To make the job of the compliance officer easier, Fi-Med has released Reveal/md, a web-based, analytical tool to help health care facilities quickly identify areas at risk for audit and possible revenue potential, regardless of the size of the facility.
"Compliance officers need help," Velasquez said. "Hospitals are under-resourced in time, money and personnel, and compliance in today's health care environment is an almost impossible task."
Reveal/md allows compliance officers to discover which physicians are at risk, what they are at risk for and how they can improve the process, said Jared Krawczyk, chief product architect and the person responsible for the development of Reveal/md.
Historically, health care facilities would randomly select 10 to 20 charts per position, per year to analyze, Krawczyk said.
"They would select charts at random and search for anomalies in coding and loss of revenue," he said. "It would take them about six months to do and they may or may not find the risks and they probably won't know exactly what to do to mitigate the risk even if they do."
Reveal/md can analyze every physician within a facility and discover who is at risk, based on 45 different indicators, Krawczyk said.
"And because Reveal/md can process the information so quickly, it allows for the use of other tools to track trends and improvements among physicians, and procedures on a month-to-month basis," he said.
In a health care facility, physicians are required to fill out paperwork based on the procedures and tests they run on each patient. Procedures are labeled using codes.
Whether intentionally, to account for loss of reimbursement, or unintentionally, due to a lack of education, incorrect or under-coding accounts for a large portion of audit risks.
According to Krawczyk, user experience was important to him in developing Reveal/md. Not only can Reveal/md indicate which doctors are at risk for audit, what they are at risk for and how to fix it, it can also identify physicians who might be under-coding, which could mean additional revenue, all without a medical or mathematical background.

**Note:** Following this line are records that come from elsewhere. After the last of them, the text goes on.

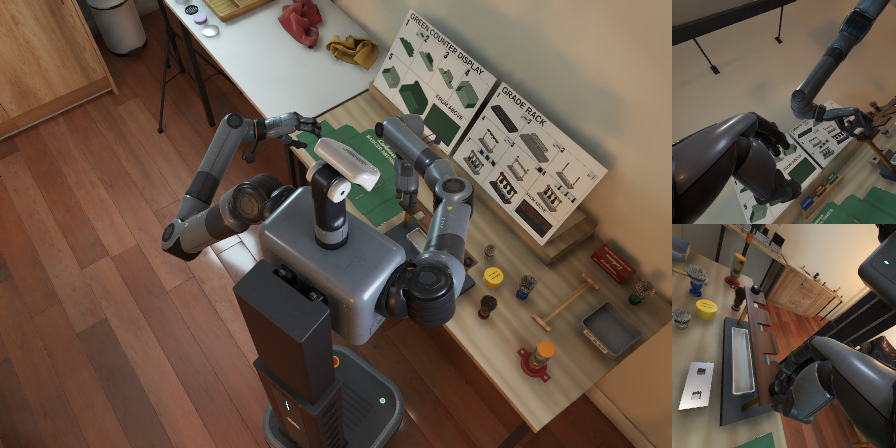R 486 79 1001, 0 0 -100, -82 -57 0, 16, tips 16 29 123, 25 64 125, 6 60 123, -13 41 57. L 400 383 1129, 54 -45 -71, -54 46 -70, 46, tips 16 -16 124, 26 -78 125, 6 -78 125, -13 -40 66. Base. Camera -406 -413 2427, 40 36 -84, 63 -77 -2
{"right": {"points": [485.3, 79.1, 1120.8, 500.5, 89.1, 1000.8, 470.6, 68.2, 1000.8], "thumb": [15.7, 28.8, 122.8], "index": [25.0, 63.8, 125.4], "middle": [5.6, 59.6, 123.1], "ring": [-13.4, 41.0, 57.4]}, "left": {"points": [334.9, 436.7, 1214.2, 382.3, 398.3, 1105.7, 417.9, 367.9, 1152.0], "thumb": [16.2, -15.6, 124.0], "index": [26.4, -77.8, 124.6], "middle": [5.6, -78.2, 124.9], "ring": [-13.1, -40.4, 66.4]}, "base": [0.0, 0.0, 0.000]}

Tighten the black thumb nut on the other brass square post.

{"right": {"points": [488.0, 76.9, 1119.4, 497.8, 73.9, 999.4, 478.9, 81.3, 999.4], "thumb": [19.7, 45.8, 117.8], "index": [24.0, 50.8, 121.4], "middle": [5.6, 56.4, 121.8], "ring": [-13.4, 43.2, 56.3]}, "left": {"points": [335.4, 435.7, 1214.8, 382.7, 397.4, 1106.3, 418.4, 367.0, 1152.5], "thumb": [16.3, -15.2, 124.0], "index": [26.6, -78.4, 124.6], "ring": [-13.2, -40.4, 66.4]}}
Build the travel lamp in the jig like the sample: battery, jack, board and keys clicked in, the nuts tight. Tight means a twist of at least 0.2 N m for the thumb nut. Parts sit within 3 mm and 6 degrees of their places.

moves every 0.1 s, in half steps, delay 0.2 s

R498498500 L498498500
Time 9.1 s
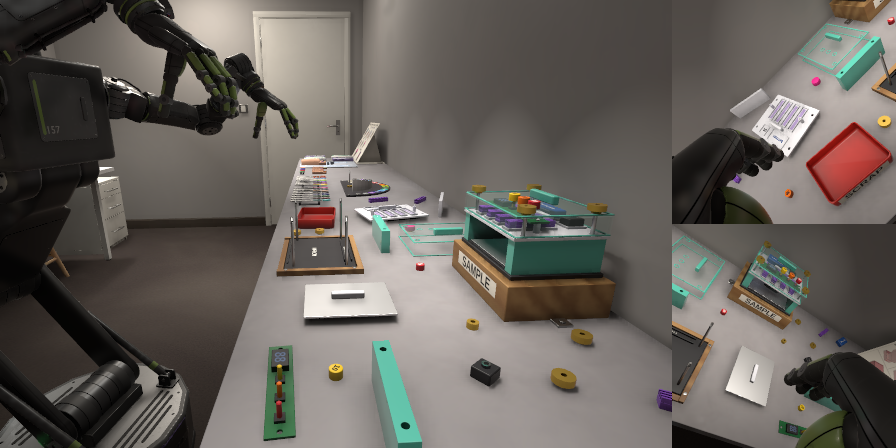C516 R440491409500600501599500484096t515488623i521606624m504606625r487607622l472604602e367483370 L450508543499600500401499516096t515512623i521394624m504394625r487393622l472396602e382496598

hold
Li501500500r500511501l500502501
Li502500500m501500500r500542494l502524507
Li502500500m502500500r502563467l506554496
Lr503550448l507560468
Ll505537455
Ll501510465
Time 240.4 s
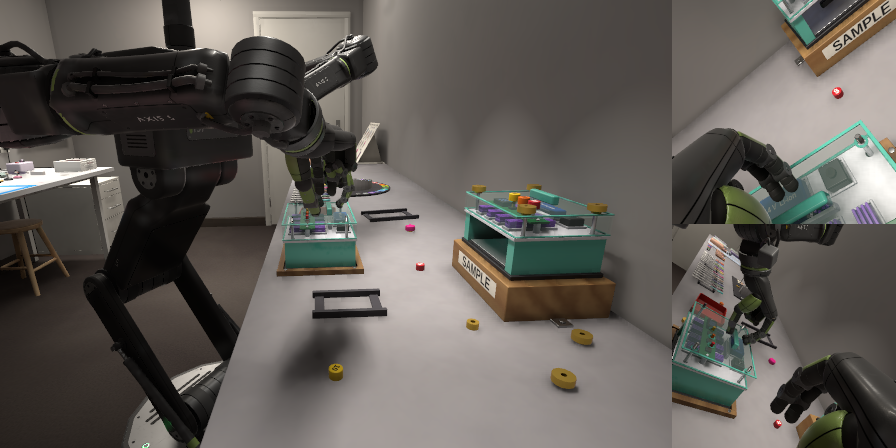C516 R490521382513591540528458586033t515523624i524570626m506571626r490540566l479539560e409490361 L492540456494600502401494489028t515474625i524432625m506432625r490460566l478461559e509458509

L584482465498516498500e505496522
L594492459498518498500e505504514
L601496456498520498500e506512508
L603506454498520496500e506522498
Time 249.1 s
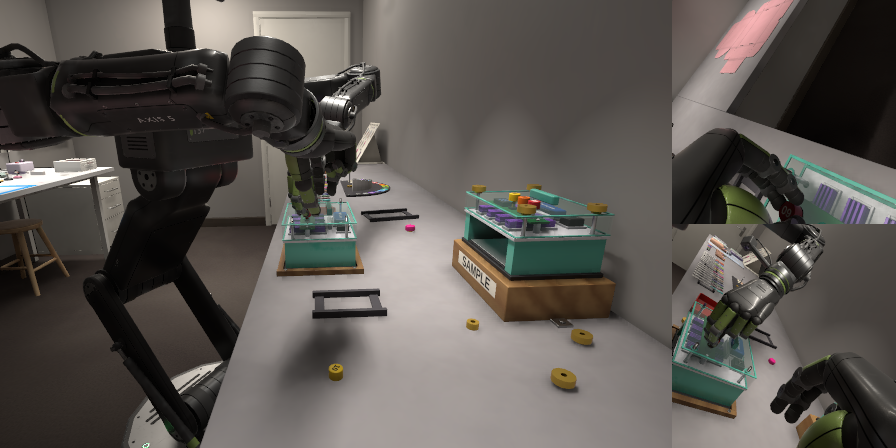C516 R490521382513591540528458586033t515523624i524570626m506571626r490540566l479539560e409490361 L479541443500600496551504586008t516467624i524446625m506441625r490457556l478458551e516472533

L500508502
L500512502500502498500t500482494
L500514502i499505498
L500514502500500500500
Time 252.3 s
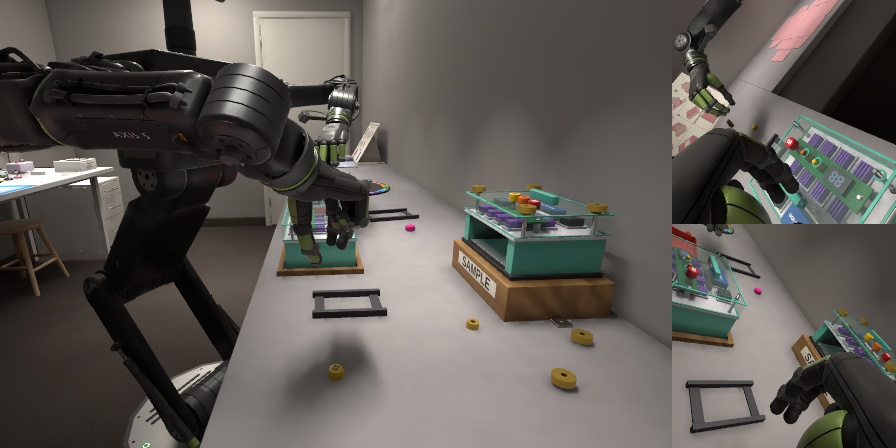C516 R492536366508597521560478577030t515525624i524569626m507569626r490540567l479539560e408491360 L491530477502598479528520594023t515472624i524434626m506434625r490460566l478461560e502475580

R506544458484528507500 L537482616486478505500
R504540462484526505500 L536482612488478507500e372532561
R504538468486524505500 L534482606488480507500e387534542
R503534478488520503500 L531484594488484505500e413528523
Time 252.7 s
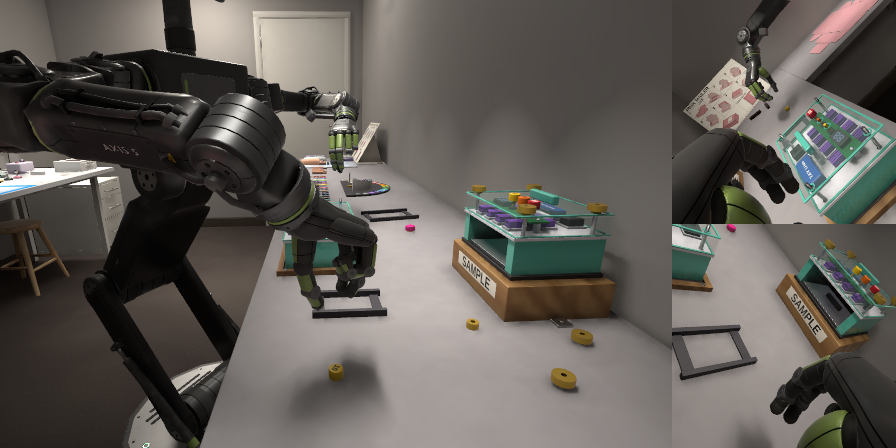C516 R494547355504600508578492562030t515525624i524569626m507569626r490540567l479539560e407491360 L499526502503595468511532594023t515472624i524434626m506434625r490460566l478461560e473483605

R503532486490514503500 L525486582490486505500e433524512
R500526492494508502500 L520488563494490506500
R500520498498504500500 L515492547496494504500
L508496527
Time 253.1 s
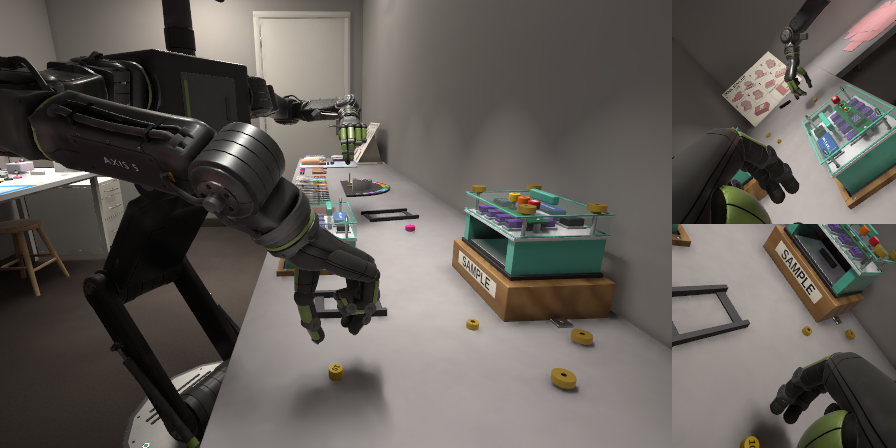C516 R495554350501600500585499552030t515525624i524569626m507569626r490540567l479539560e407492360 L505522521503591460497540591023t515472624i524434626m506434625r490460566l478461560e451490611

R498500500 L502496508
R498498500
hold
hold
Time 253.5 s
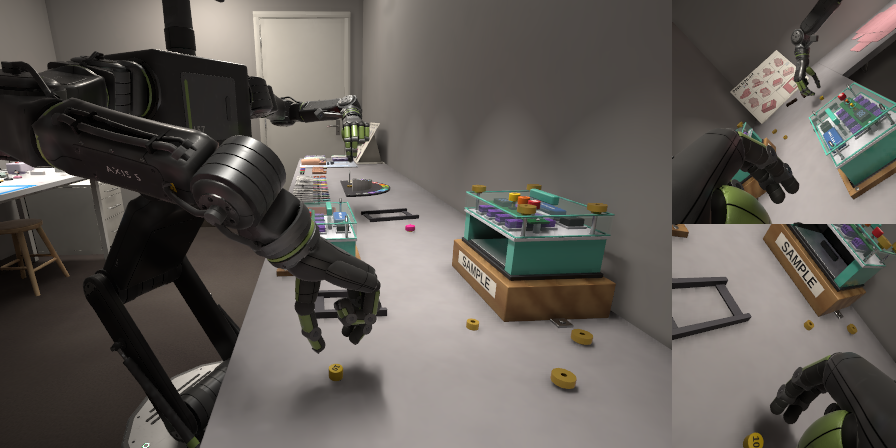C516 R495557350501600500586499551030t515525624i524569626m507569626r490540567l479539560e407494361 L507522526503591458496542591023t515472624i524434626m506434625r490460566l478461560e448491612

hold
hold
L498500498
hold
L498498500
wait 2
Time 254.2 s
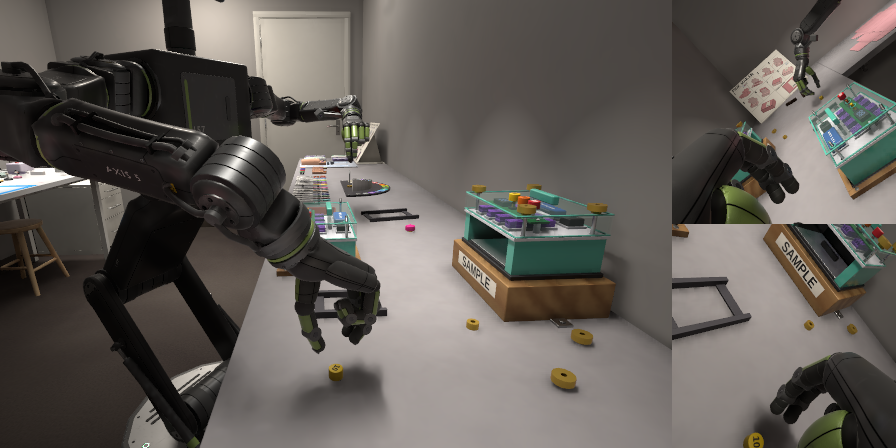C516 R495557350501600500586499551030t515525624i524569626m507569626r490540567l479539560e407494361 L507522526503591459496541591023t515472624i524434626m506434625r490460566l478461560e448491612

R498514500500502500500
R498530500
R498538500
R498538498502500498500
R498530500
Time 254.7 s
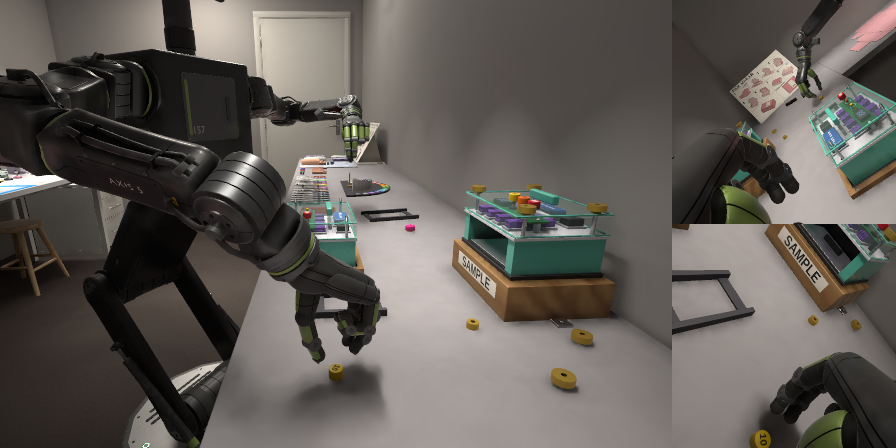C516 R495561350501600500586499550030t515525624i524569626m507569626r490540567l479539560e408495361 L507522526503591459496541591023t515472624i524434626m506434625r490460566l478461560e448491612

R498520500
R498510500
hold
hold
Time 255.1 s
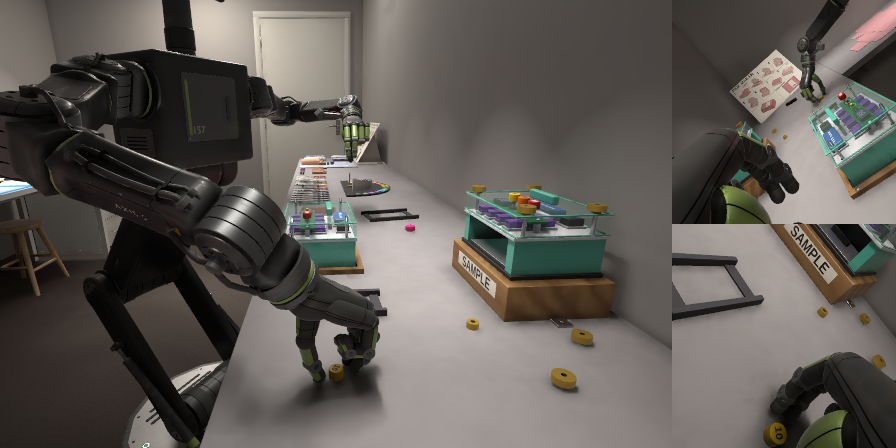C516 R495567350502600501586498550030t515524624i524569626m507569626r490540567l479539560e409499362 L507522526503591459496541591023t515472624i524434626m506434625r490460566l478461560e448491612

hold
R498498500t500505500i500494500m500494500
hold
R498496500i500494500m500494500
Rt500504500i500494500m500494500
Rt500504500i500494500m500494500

"We've designed it so the algorithms and the mathematical calculations take place behind the scenes," Krawczyk said. "The user sees a series of easy-to-understand graphics, charts and images that are labeled with badges and other easy to understand indicators. We wanted to make the job of our clients easier, not more difficult by adding a system with an enormous learning curve. We want this to augment their day-to-day lives."
Reveal/md is not only a way for compliance officers to police themselves, it's also a way for them to discover and plan for continuing education among their medical staff.
Fi-Med rolled out Reveal/md in January. Their target market is acute care and outpatient facilities across the country with any number of providers, as low as 30 or as many as 1,700.
"Traditional models don't allow for an apt behavioral change, which is what is needed in order to become compliant," Krawczyk said. "Monthly metrics and custom reporting allows a compliance officer to see progressions and where more education or counseling needs to take place."
Fi-Med has also started meeting with law firms and other health law organizations to work in a supportive environment for their clients, Velasquez said.
The company offers Reveal/md on a per-physician subscription basis, Krawczyk said.
"There's nothing else like this on the market," he said. "We even offer a proof of concept scenario where we will actually ask for their data and show them where they are at risk and where in their staff there's additional revenue potential. The reactions so far have been incredible."
Health care, historically, has been a very reactive industry, Velasquez said.
"Reveal/md gives them back the power to negate those risks by becoming a proactive environment," he said. "We give them the power to fix operations before they get audited and end up needing to pay back billions of dollars."
"Some hospitals don't survive costly audits," Krawczyk said. "If a hospital system gets audited and it's discovered there's an error in even just one particular piece of coding that pay back bill is due to the government or the insurance agency in 30 days. It upsets the normal work routine, hospitals aren't staffed for it."